A senior Russian general was killed Tuesday by a bomb hidden in a scooter outside his apartment building in Moscow, a day after Ukraine’s security agency levelled criminal charges against him.
A Ukrainian official said the country’s security service carried out the attack. Lt.-Gen. Igor Kirillov, the chief of the military’s nuclear, biological and chemical protection forces, was killed as he left for his office.
Kirillov’s assistant also died in the bombing, which was triggered remotely, according to Russian news reports. Images from the scene showed shattered windows and scorched and blackened brickwork.
Kirillov was under sanctions from several countries, including the United Kingdom and Canada, for his actions in Moscow’s war in Ukraine. On Monday, Ukraine’s Security Service, or SBU, opened a criminal investigation against him, accusing him of directing the use of banned chemical weapons.
An official with the SBU said the agency was behind the attack. A similar claim was made by an SBU official to the Reuters news agency.
The SBU official provided footage that they said was of the bombing. It shows two men leaving a building shortly before a blast fills the frame.
The SBU has said it recorded more than 4,800 occasions when Russia used chemical weapons on the battlefield since its full-scale invasion in February 2022. In May, the U.S. State Department said in a statement that it had recorded the use of chloropicrin, a poison gas first deployed in World War I, against Ukrainian troops.
Russia has denied using any chemical weapons in Ukraine and, in turn, has accused Kyiv of using toxic agents in combat.
Russia vows immediate revenge
Kirillov, who took his current job in 2017, was one of the most high-profile figures to level those accusations. He held numerous briefings to accuse the Ukrainian military of using toxic agents and planning to launch attacks with radioactive substances — claims that Ukraine and its Western allies rejected as propaganda.
Russia said it is investigating Kirillov’s death as a case of terrorism.
Dmitry Medvedev, ex-Russian president and current deputy chairman of Russia’s Security Council, said on Tuesday that the Ukrainian leadership would face imminent revenge for the killing, RIA news agency reported, accusing Ukraine of “cowardly and despicable strikes.”
Since Russia invaded Ukraine, several prominent figures have been killed in targeted attacks.

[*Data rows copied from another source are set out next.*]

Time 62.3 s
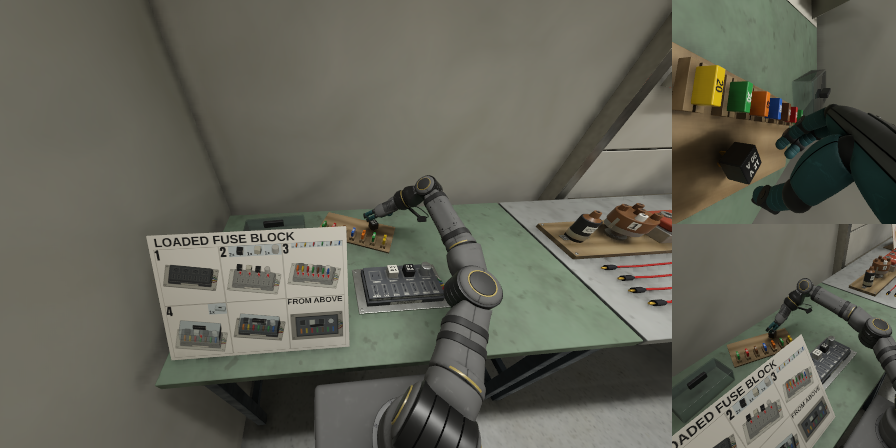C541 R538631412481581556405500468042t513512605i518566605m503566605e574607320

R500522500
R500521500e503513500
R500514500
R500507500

Darya Dugina, a commentator on Russian TV channels and the daughter of Kremlin-linked nationalist ideologue Alexander Dugin, died in a 2022 car bombing that investigators suspected was aimed at her father.
Vladlen Tatarsky, a popular military blogger, died in St. Petersburg in April 2023, when a statuette given to him at a party exploded. A Russian woman, who said that she presented the figurine on orders of a contact in Ukraine, was convicted in the case and handed a 27-year sentence.
In December 2023, Illia Kiva, a former pro-Moscow Ukrainian lawmaker who fled to Russia, was shot and killed near Moscow. The Ukrainian military intelligence lauded the killing, warning that other “traitors of Ukraine” would share the same fate.
On the battlefield, RIA reported that Russian forces have taken control of the settlement of Hannivka in eastern Ukraine. Reuters could not independently verify the battlefield report.
The Ukrainian air force said on Tuesday it had downed 20 Russia-launched drones.
It said on the Telegram messenger that Russia launched a total of 31 drones and an additional 10 did not reach their targets. One was still in the air.